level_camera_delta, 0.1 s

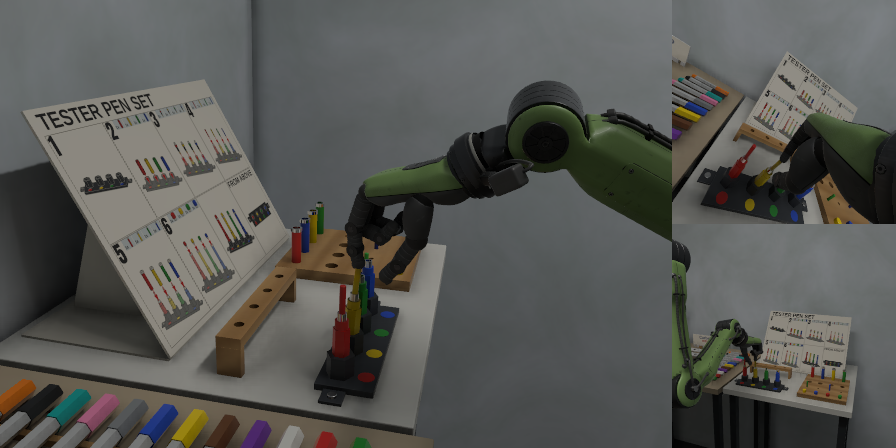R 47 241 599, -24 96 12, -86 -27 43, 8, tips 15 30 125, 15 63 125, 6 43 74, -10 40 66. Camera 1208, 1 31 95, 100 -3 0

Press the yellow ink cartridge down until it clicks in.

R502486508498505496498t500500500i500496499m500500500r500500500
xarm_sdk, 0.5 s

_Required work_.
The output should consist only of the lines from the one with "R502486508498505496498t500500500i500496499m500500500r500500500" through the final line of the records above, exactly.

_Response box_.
R502486508498505496498t500500500i500496499m500500500r500500500
xarm_sdk, 0.5 s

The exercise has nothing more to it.